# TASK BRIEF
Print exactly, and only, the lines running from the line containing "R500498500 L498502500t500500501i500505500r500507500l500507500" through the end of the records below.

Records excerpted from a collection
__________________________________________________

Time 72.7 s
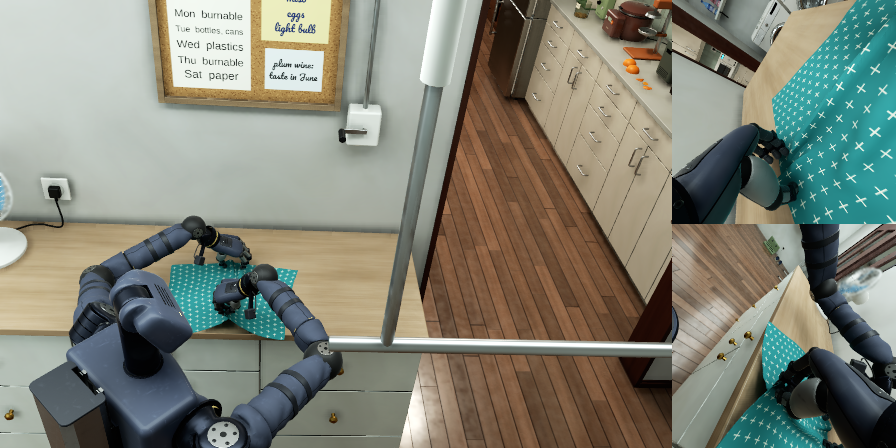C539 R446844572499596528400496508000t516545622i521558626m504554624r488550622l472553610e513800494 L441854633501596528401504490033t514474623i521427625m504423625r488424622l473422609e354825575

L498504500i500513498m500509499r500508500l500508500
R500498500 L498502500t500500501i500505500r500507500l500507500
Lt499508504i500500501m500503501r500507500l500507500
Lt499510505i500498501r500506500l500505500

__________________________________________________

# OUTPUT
R500498500 L498502500t500500501i500505500r500507500l500507500
Lt499508504i500500501m500503501r500507500l500507500
Lt499510505i500498501r500506500l500505500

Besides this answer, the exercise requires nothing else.